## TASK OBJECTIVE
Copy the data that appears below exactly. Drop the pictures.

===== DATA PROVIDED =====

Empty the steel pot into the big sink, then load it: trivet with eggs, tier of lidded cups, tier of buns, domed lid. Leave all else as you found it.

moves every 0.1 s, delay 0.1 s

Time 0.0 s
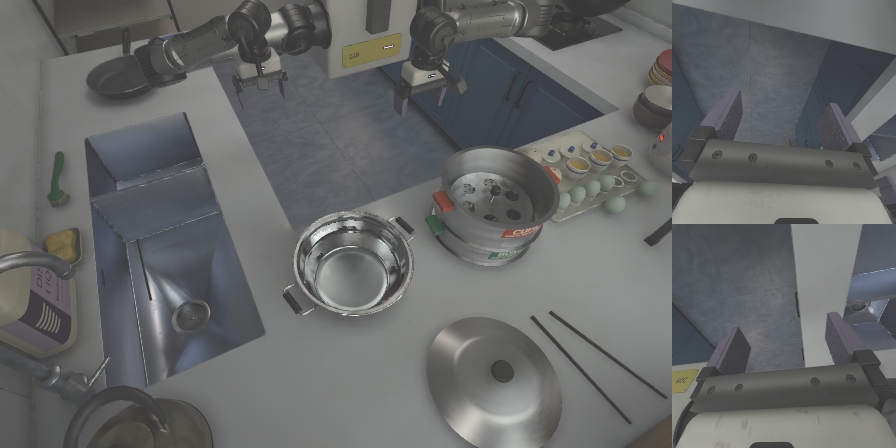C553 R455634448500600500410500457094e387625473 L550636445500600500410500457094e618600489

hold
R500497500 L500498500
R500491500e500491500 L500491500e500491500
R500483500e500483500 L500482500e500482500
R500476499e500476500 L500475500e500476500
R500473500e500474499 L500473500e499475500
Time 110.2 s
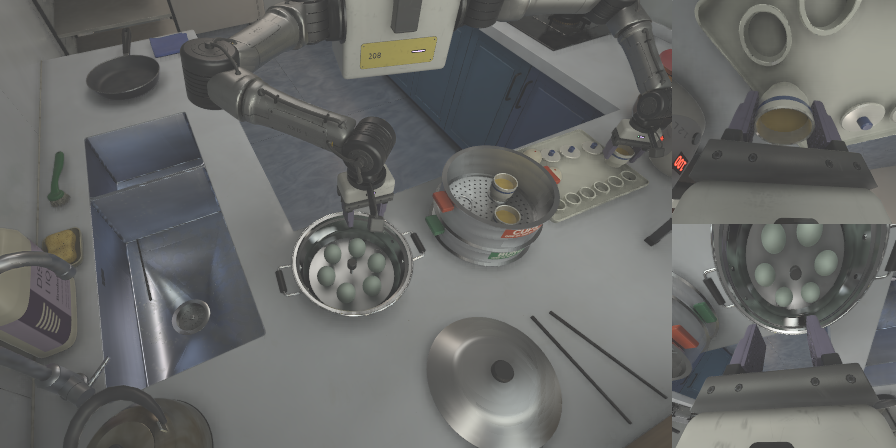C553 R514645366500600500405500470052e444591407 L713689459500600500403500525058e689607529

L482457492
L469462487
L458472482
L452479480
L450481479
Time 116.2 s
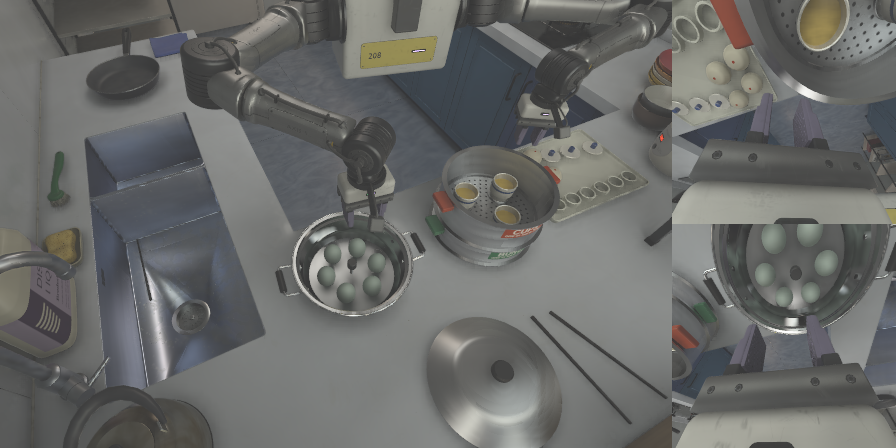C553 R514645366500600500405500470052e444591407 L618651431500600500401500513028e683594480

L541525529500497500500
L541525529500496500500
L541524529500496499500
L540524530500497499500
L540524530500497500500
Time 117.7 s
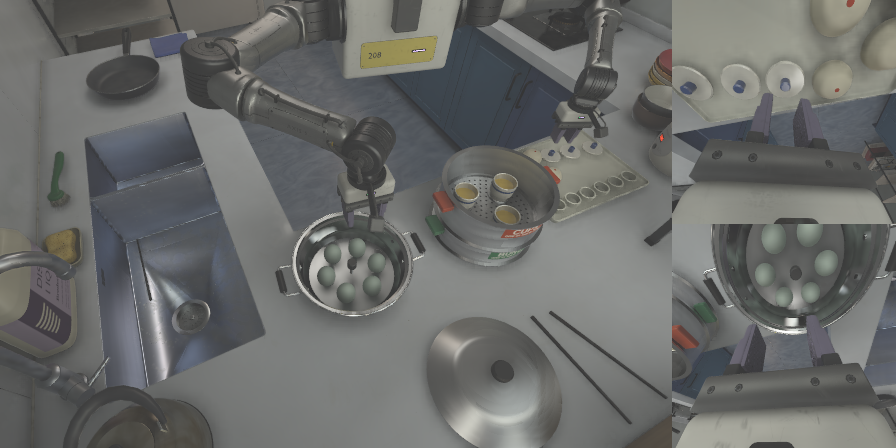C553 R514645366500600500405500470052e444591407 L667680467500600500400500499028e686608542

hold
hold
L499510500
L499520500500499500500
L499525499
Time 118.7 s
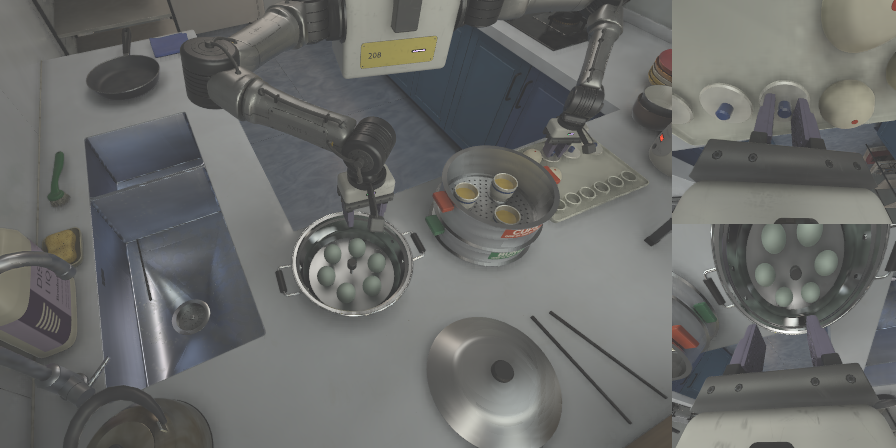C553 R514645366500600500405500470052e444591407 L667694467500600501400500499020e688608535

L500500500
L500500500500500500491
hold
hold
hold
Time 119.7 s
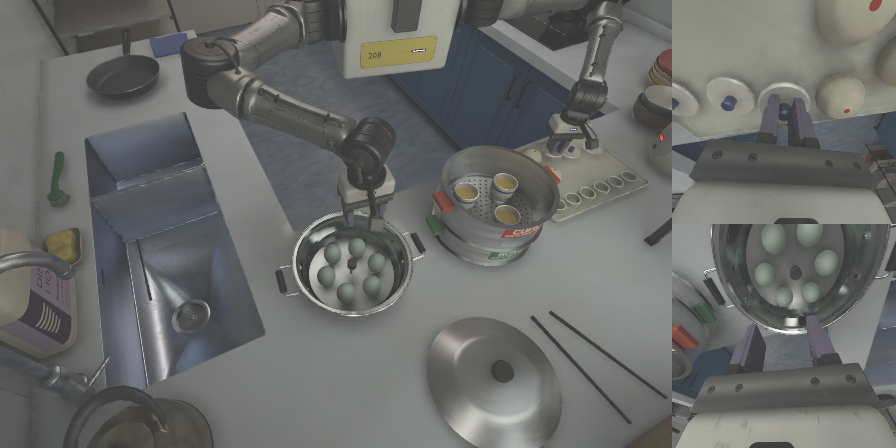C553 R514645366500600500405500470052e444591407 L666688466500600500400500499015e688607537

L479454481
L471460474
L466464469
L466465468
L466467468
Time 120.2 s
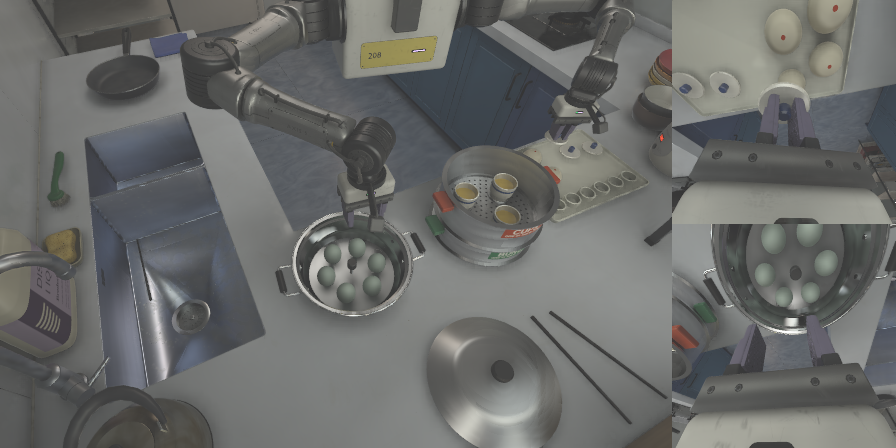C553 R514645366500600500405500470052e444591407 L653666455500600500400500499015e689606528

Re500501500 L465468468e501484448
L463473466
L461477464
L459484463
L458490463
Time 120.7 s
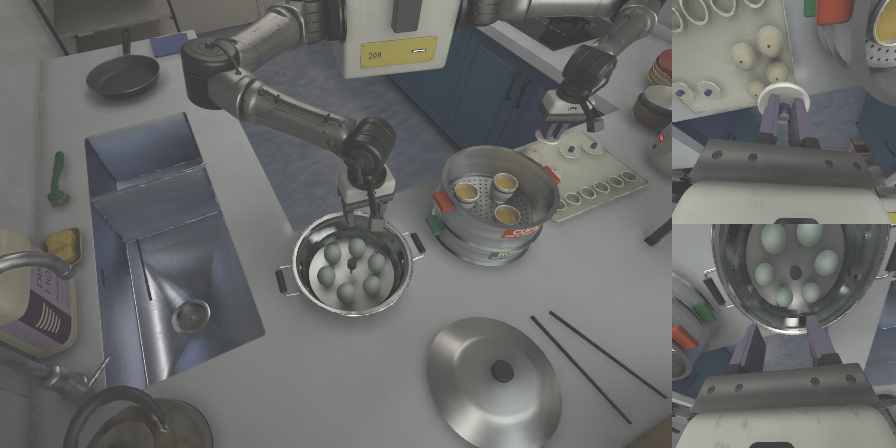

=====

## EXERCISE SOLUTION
Empty the steel pot into the big sink, then load it: trivet with eggs, tier of lidded cups, tier of buns, domed lid. Leave all else as you found it.

moves every 0.1 s, delay 0.1 s

Time 0.0 s
C553 R455634448500600500410500457094e387625473 L550636445500600500410500457094e618600489

hold
R500497500 L500498500
R500491500e500491500 L500491500e500491500
R500483500e500483500 L500482500e500482500
R500476499e500476500 L500475500e500476500
R500473500e500474499 L500473500e499475500
Time 110.2 s
C553 R514645366500600500405500470052e444591407 L713689459500600500403500525058e689607529

L482457492
L469462487
L458472482
L452479480
L450481479
Time 116.2 s
C553 R514645366500600500405500470052e444591407 L618651431500600500401500513028e683594480

L541525529500497500500
L541525529500496500500
L541524529500496499500
L540524530500497499500
L540524530500497500500
Time 117.7 s
C553 R514645366500600500405500470052e444591407 L667680467500600500400500499028e686608542

hold
hold
L499510500
L499520500500499500500
L499525499
Time 118.7 s
C553 R514645366500600500405500470052e444591407 L667694467500600501400500499020e688608535

L500500500
L500500500500500500491
hold
hold
hold
Time 119.7 s
C553 R514645366500600500405500470052e444591407 L666688466500600500400500499015e688607537

L479454481
L471460474
L466464469
L466465468
L466467468
Time 120.2 s
C553 R514645366500600500405500470052e444591407 L653666455500600500400500499015e689606528

Re500501500 L465468468e501484448
L463473466
L461477464
L459484463
L458490463
Time 120.7 s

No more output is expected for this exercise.